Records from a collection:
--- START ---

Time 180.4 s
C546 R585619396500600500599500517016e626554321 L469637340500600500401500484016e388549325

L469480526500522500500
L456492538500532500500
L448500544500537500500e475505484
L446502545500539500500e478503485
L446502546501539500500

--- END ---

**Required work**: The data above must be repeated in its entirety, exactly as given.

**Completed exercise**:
Time 180.4 s
C546 R585619396500600500599500517016e626554321 L469637340500600500401500484016e388549325

L469480526500522500500
L456492538500532500500
L448500544500537500500e475505484
L446502545500539500500e478503485
L446502546501539500500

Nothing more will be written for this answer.